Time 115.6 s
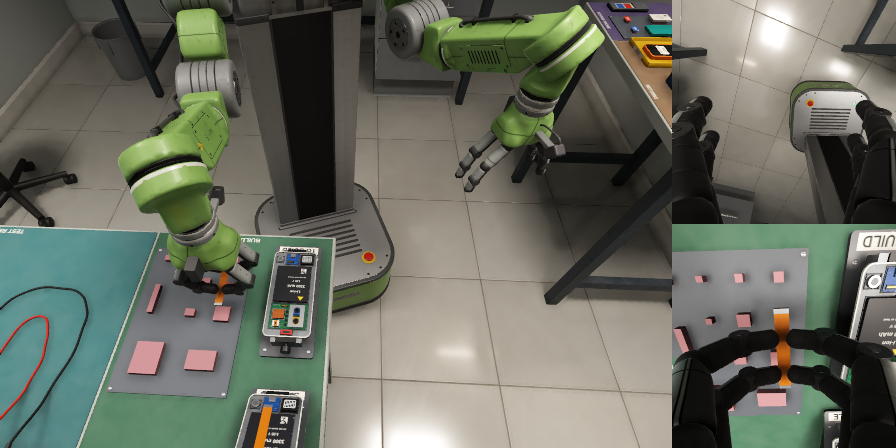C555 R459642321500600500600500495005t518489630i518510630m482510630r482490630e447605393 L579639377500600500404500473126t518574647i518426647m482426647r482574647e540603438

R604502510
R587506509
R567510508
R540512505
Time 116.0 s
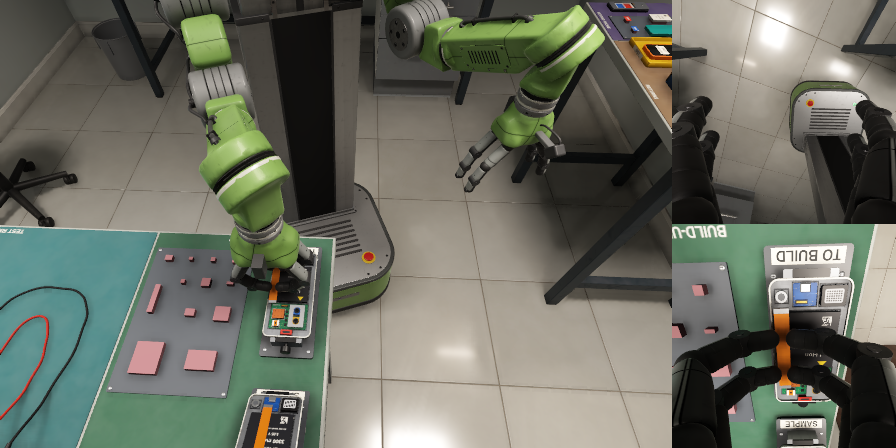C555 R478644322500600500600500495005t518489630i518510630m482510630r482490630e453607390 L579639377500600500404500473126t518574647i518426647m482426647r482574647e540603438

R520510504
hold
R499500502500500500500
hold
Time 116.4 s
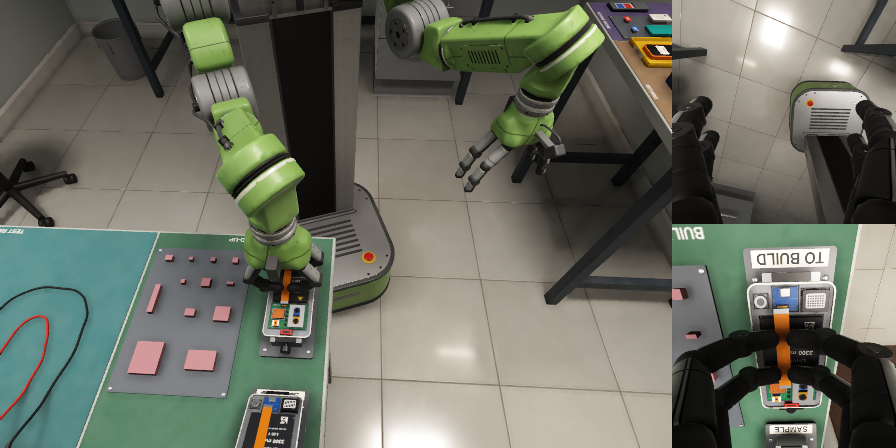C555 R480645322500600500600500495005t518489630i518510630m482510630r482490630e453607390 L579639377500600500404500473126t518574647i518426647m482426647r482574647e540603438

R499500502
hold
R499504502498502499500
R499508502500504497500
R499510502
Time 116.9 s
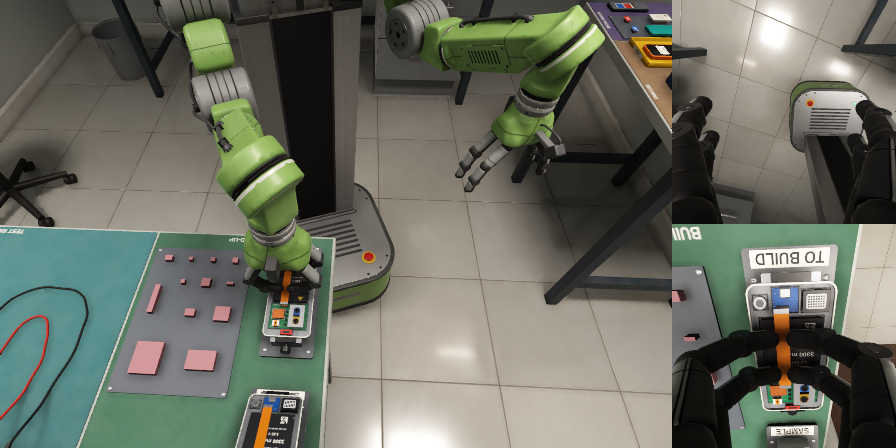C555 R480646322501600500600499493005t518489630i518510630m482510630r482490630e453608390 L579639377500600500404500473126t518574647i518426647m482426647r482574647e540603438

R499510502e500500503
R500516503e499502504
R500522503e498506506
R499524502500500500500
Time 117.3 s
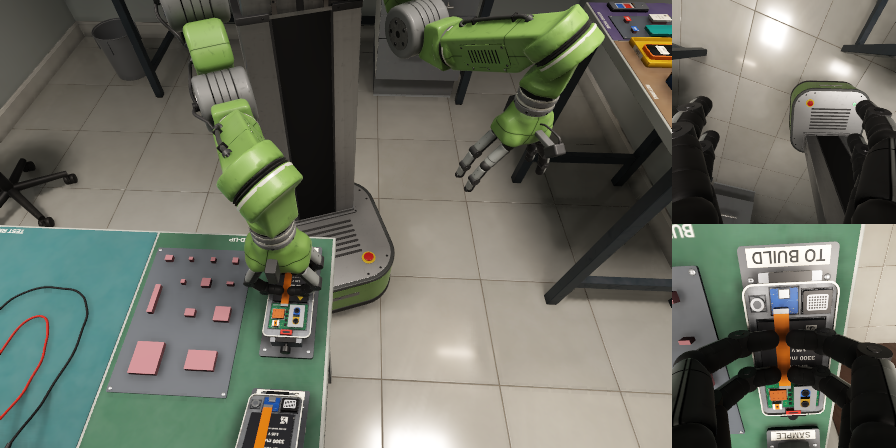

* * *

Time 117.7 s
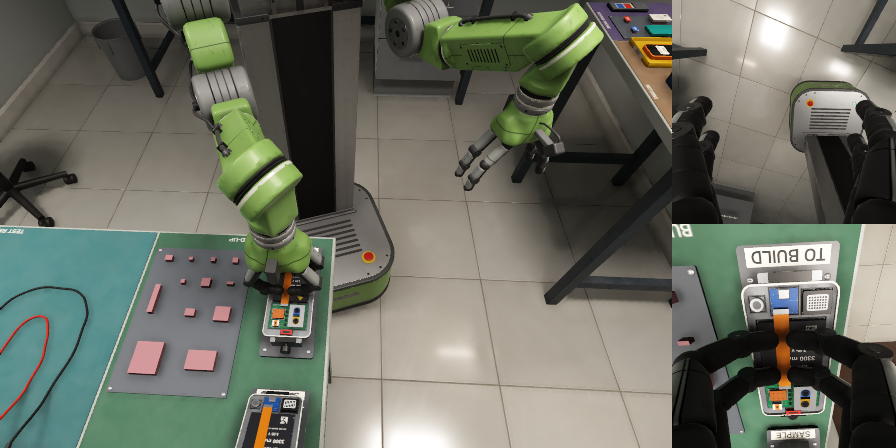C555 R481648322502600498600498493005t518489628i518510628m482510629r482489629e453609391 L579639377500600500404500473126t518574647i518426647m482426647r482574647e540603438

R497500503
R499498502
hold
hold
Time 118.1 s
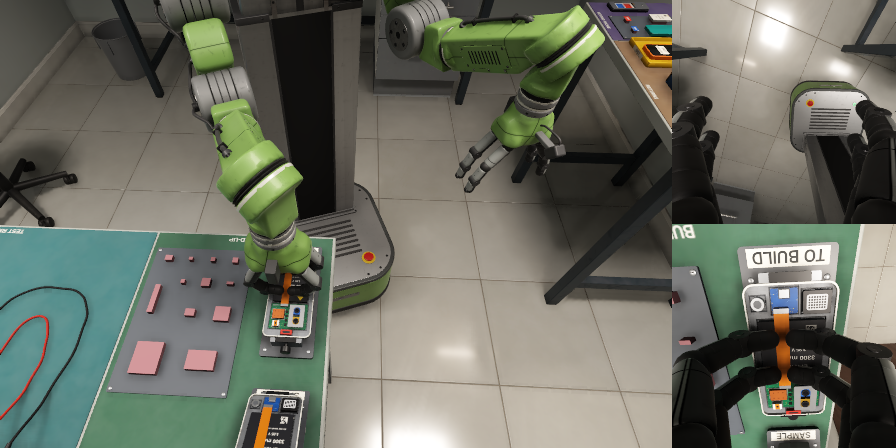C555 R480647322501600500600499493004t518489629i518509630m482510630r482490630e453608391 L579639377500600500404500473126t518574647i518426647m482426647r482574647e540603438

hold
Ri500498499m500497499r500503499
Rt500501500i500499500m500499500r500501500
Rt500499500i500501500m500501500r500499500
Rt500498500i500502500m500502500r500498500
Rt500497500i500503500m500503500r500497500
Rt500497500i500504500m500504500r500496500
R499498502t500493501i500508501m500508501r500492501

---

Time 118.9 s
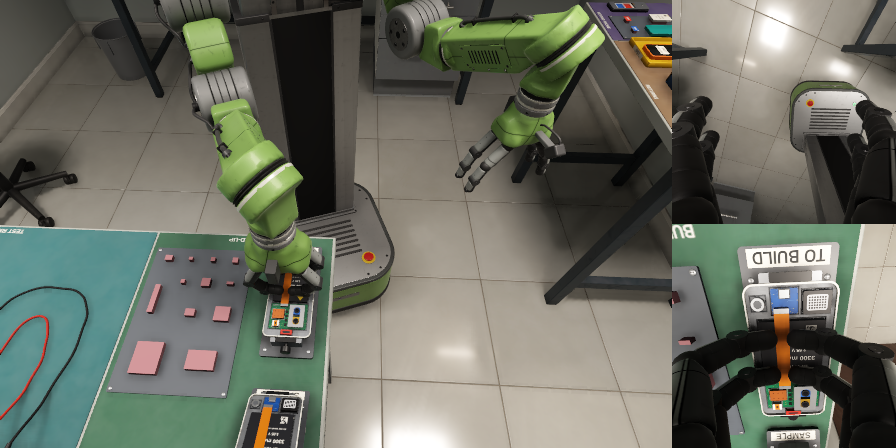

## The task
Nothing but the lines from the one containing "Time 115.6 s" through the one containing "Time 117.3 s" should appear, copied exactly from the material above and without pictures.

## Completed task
Time 115.6 s
C555 R459642321500600500600500495005t518489630i518510630m482510630r482490630e447605393 L579639377500600500404500473126t518574647i518426647m482426647r482574647e540603438

R604502510
R587506509
R567510508
R540512505
Time 116.0 s
C555 R478644322500600500600500495005t518489630i518510630m482510630r482490630e453607390 L579639377500600500404500473126t518574647i518426647m482426647r482574647e540603438

R520510504
hold
R499500502500500500500
hold
Time 116.4 s
C555 R480645322500600500600500495005t518489630i518510630m482510630r482490630e453607390 L579639377500600500404500473126t518574647i518426647m482426647r482574647e540603438

R499500502
hold
R499504502498502499500
R499508502500504497500
R499510502
Time 116.9 s
C555 R480646322501600500600499493005t518489630i518510630m482510630r482490630e453608390 L579639377500600500404500473126t518574647i518426647m482426647r482574647e540603438

R499510502e500500503
R500516503e499502504
R500522503e498506506
R499524502500500500500
Time 117.3 s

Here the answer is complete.